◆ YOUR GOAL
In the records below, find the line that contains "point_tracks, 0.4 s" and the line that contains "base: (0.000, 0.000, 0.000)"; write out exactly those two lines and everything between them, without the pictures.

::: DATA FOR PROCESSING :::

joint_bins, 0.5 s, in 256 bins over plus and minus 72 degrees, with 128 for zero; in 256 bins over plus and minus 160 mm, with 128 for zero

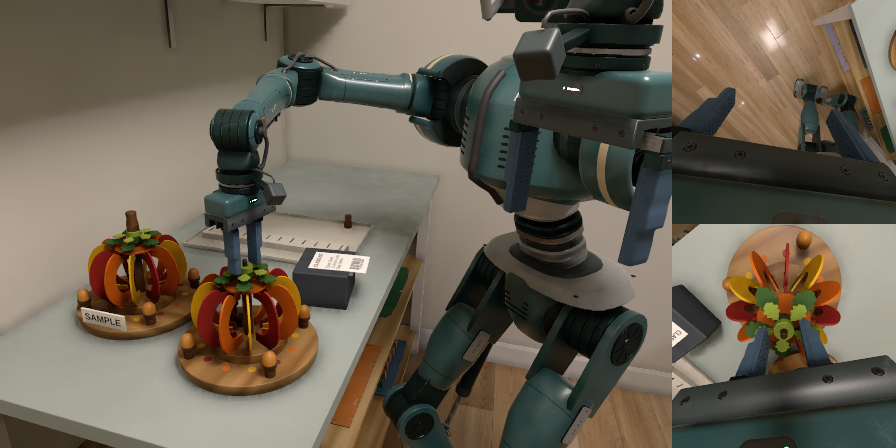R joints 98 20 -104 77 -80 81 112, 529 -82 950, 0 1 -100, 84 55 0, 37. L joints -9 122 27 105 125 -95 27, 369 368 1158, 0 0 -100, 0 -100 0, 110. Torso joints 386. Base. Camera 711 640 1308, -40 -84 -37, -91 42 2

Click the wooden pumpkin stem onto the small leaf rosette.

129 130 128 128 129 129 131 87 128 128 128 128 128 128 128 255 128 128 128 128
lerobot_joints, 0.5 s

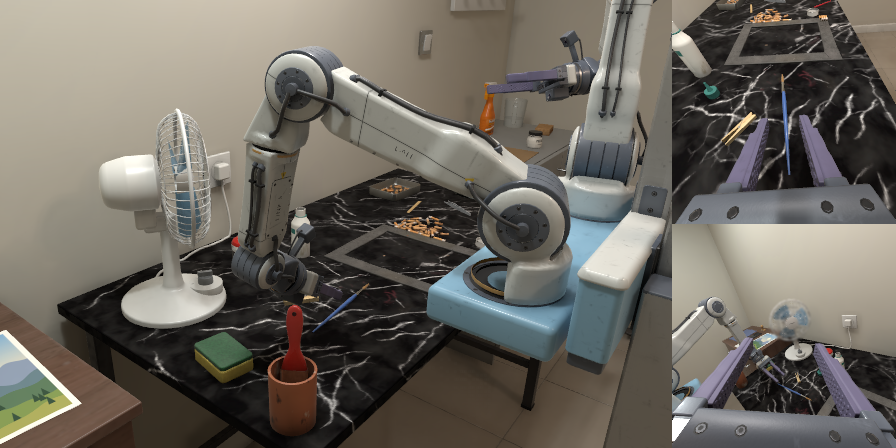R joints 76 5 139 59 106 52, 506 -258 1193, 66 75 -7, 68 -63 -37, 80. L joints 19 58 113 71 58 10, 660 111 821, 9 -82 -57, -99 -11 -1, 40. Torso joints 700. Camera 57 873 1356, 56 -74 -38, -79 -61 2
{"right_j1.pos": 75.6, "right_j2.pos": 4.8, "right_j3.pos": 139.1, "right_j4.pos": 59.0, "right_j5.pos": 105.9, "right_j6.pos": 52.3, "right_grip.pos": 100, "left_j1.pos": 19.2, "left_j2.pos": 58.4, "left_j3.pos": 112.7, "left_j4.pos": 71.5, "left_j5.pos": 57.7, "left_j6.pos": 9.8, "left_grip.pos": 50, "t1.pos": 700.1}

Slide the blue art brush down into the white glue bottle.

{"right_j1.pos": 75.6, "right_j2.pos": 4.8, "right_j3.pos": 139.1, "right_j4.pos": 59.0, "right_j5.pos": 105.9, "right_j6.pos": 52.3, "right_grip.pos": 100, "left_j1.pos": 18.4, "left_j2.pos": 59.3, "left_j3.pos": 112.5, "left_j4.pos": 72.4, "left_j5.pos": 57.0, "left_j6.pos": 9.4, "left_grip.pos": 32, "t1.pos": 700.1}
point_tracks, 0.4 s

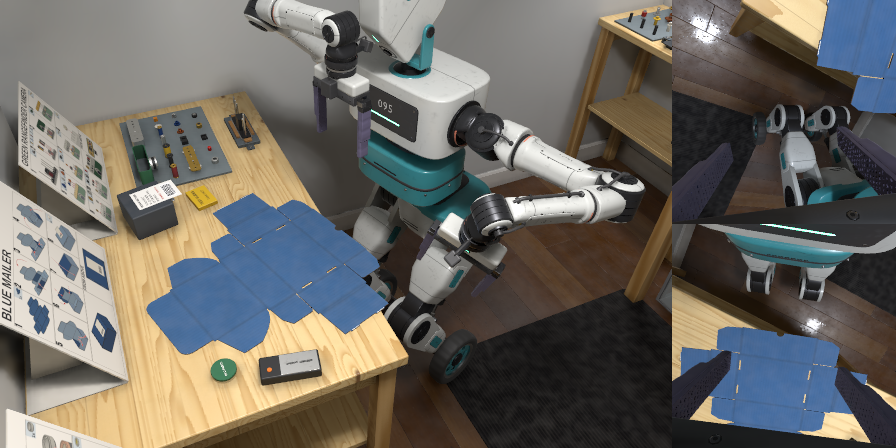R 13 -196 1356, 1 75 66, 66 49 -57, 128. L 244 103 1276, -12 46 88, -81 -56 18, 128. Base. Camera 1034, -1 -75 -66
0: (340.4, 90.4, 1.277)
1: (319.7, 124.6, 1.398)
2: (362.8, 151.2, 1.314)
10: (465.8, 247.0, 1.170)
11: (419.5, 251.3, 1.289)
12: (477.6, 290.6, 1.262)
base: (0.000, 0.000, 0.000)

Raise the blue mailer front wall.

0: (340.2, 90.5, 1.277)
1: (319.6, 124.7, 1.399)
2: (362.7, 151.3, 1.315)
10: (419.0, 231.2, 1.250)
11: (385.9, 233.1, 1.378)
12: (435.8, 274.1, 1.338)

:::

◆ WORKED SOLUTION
point_tracks, 0.4 s

R 13 -196 1356, 1 75 66, 66 49 -57, 128. L 244 103 1276, -12 46 88, -81 -56 18, 128. Base. Camera 1034, -1 -75 -66
0: (340.4, 90.4, 1.277)
1: (319.7, 124.6, 1.398)
2: (362.8, 151.2, 1.314)
10: (465.8, 247.0, 1.170)
11: (419.5, 251.3, 1.289)
12: (477.6, 290.6, 1.262)
base: (0.000, 0.000, 0.000)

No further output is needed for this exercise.